I think back over all the cute phases, phrases, faces and such, and I feel sad. I was happy to have been such a big part of them all, but I am genuinely saddened by each small loss over the past three years. I should be used to this. My youngest child is very near adulthood. (*shudders*) I know there will be plenty of other great things over the years, but this was the cutest of the cute phases. Now, the last piece of it is gone.

Pardon me while I grab another tissue. *sniff, sniff* *blow*

Any minute now (hint, hint, baby) there will be a new addition to the family. Any minute now (seriously, baby) there will be a new baby to go through all the cute phases. I'm excited about that, but I am still grieving the loss of my beloved Tater Tot's 'wes' and all of her other cute things.

So long, little bear (Rawr!)
http://www.granthegreat.com/2015/12/tater-isms-and-tater-says.html

Adios, Beaker and the other Muppets.
http://www.granthegreat.com/2015/12/tater-dances-to-carol-of-bells.html

Goodbye, sweet chubby cheeks reading Gran the book.

Ta-ta, cute baby piggy tails.
http://www.granthegreat.com/2016/09/frogs-no-snails-and-piggy-tails.html

See you later, 'ta-da'.
http://www.granthegreat.com/2015/12/tater-tot-sweetheart.html

And, finally, goodbye, 'wes'. I think I might miss you the most.

Pardon me.
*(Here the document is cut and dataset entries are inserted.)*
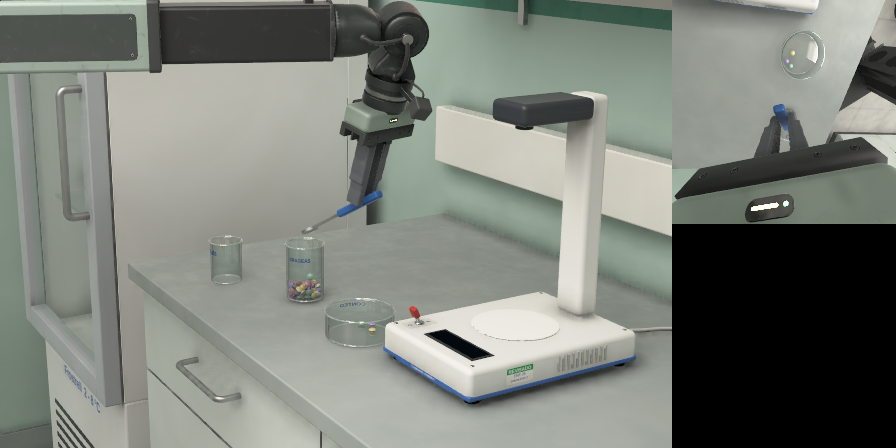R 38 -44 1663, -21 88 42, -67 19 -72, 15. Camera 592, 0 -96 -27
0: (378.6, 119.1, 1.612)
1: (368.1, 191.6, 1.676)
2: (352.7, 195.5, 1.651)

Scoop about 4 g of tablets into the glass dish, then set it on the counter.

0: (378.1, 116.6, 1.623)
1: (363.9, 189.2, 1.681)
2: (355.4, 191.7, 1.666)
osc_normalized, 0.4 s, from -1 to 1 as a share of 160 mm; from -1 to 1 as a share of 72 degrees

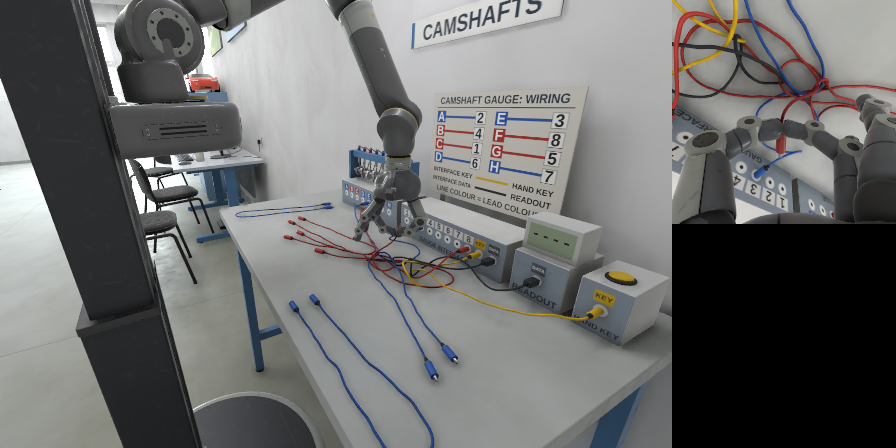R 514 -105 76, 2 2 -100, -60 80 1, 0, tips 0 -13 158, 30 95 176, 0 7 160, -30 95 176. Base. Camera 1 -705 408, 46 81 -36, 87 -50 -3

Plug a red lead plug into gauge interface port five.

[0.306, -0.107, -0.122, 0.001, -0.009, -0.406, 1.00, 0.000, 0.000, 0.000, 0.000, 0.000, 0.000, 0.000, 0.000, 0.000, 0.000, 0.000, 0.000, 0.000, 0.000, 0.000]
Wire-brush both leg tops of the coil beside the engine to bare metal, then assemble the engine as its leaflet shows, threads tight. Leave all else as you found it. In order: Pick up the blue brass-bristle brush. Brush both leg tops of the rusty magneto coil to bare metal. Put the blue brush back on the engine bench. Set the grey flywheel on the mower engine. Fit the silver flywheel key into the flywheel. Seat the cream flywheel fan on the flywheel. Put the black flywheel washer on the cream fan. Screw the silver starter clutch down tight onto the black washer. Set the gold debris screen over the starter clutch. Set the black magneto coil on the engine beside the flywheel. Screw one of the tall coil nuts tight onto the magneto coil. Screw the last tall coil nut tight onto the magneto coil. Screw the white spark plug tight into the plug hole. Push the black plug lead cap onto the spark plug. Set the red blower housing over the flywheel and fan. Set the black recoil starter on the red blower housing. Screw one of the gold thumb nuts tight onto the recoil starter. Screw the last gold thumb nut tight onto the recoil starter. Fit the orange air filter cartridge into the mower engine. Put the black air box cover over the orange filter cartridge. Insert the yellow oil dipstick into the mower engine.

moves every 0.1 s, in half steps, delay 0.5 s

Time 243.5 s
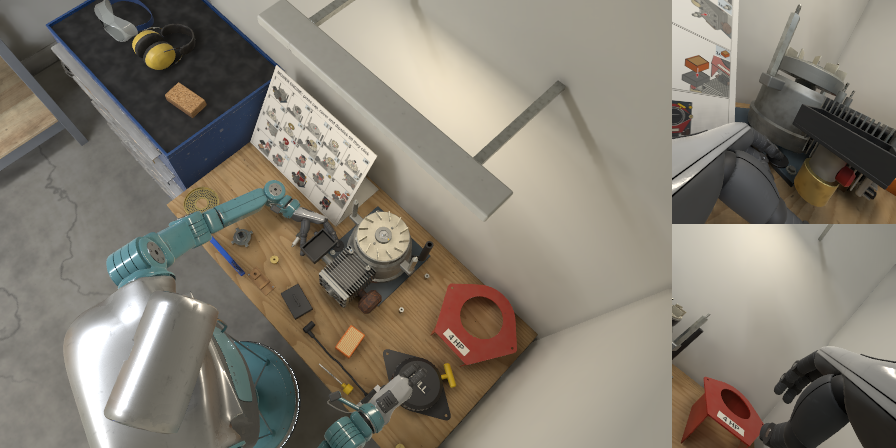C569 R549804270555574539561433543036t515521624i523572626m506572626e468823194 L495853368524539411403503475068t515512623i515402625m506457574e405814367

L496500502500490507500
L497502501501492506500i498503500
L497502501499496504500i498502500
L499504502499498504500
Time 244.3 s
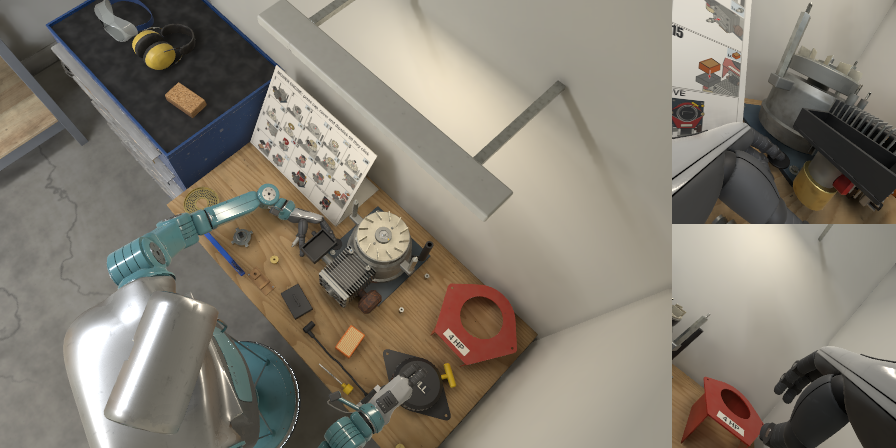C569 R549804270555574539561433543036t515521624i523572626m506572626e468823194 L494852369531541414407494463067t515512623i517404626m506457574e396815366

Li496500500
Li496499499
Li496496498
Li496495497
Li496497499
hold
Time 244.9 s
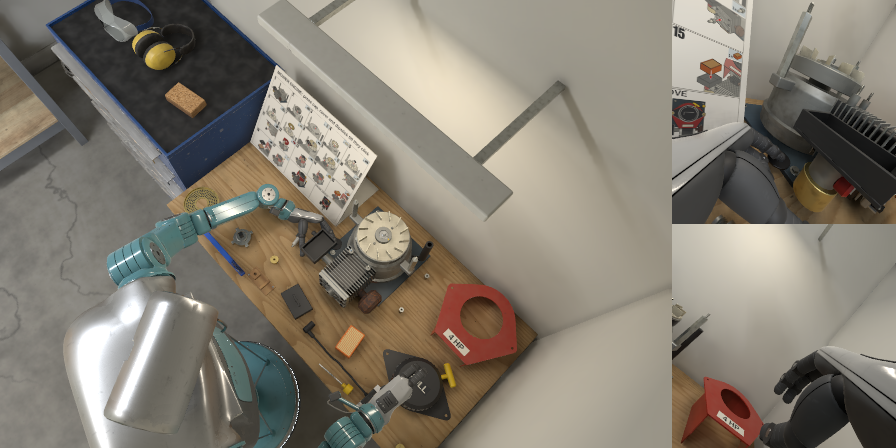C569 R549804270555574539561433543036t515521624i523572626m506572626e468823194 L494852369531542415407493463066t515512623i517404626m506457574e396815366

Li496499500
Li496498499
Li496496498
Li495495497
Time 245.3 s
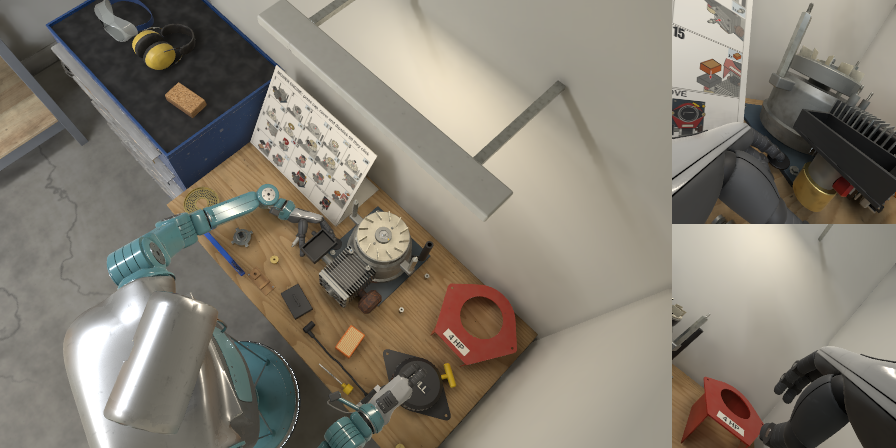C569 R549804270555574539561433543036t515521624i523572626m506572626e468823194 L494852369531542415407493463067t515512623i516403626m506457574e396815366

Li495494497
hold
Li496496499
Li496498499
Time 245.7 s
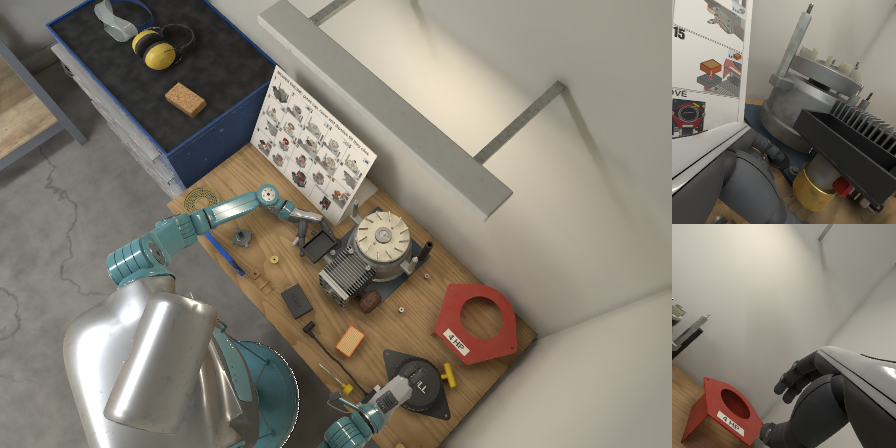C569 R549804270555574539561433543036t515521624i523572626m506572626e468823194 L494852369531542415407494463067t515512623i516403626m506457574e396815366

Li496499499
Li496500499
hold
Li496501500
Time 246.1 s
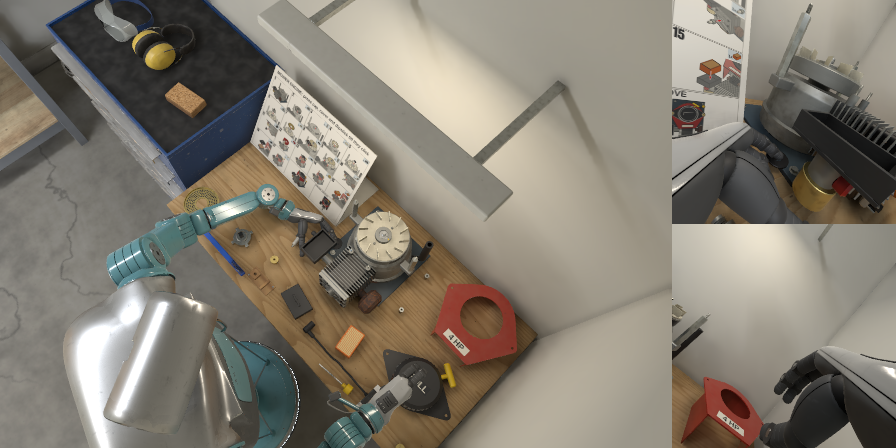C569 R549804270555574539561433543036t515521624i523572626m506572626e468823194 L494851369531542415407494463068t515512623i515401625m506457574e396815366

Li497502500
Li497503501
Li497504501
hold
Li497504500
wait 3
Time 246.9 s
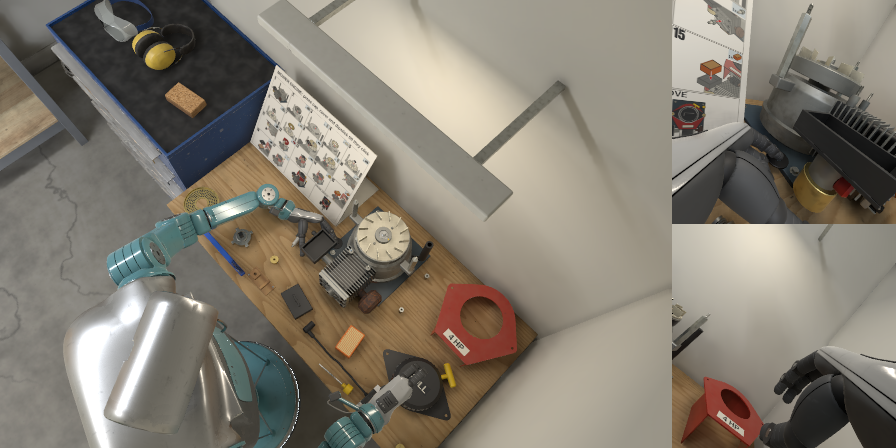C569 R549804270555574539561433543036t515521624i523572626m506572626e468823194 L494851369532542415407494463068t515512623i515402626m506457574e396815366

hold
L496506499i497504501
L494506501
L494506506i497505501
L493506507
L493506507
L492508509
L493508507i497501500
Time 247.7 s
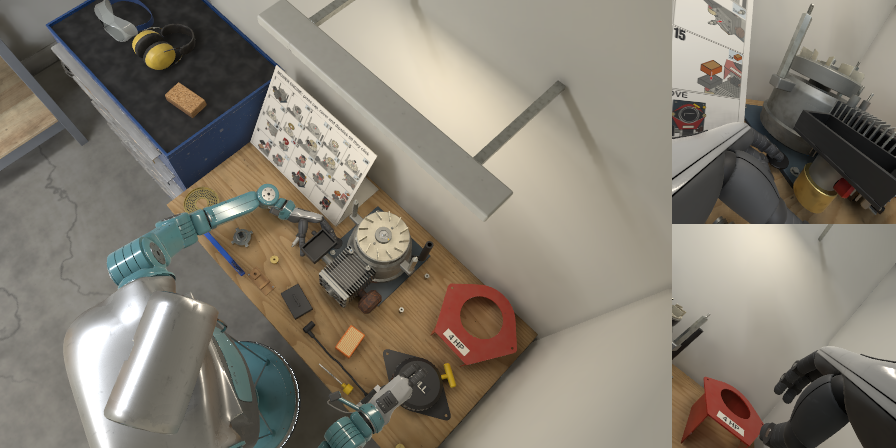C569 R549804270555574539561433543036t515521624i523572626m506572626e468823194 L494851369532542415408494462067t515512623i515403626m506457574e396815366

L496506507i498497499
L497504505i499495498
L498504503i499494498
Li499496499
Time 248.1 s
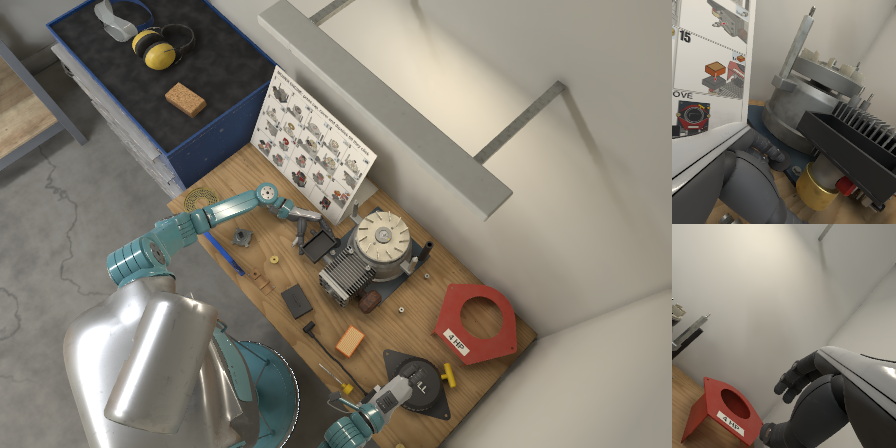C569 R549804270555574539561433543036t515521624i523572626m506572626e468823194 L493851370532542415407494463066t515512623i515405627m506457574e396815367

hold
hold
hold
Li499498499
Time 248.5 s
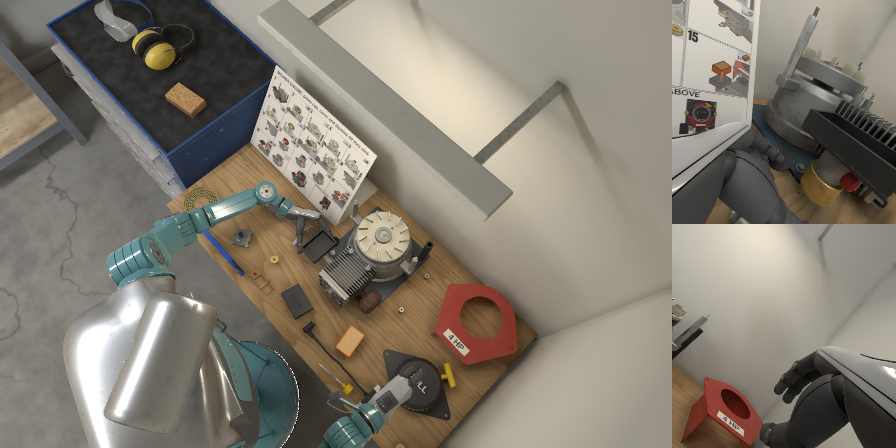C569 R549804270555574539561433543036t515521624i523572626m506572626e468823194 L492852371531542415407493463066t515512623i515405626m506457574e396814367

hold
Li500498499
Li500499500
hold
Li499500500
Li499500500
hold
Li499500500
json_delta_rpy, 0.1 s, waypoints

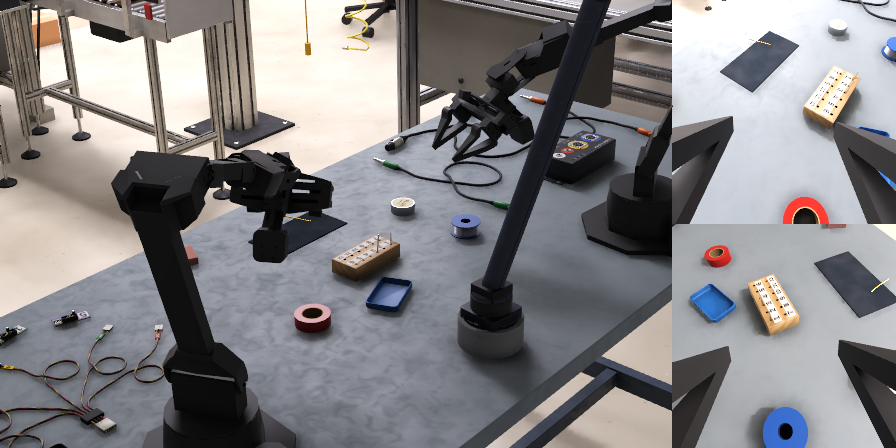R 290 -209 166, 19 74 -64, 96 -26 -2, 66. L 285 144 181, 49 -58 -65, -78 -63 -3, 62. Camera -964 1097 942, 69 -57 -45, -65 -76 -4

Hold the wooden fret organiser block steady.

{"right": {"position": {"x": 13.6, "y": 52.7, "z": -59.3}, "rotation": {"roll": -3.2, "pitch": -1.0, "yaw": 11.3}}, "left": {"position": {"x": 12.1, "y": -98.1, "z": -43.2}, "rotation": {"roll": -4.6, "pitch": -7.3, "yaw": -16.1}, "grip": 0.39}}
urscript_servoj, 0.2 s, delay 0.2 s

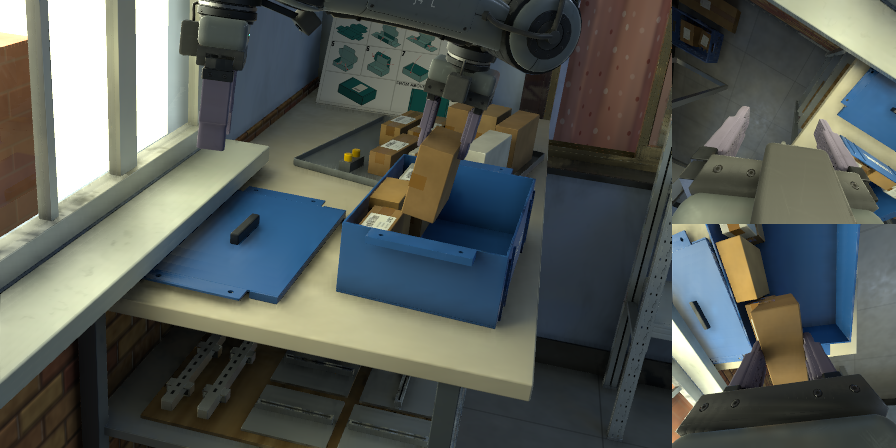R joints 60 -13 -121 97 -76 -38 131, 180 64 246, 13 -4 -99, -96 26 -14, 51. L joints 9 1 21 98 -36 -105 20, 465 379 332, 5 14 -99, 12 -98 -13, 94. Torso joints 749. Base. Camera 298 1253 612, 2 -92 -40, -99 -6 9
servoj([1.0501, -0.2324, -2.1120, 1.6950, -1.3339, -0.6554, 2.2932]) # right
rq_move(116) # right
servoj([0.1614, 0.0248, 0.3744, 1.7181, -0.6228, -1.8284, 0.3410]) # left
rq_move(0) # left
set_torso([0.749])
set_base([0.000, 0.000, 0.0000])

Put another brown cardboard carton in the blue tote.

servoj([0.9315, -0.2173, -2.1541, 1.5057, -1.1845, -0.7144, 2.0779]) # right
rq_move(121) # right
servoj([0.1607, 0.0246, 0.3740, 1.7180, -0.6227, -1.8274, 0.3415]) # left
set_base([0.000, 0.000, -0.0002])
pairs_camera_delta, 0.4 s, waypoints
You know why. *sobs* *blows* *sniff,sniff*

For everyone mourning a similar loss, raise your glasses of milk for a toast. To all the cuteness we've lost, you will not be forgotten as long as there is a grandmother around to tell the tale.

Nursing a broken heart,
Gran

P.S. A memorial service may be held sometime in the near future. Or daily. Probably daily for a while.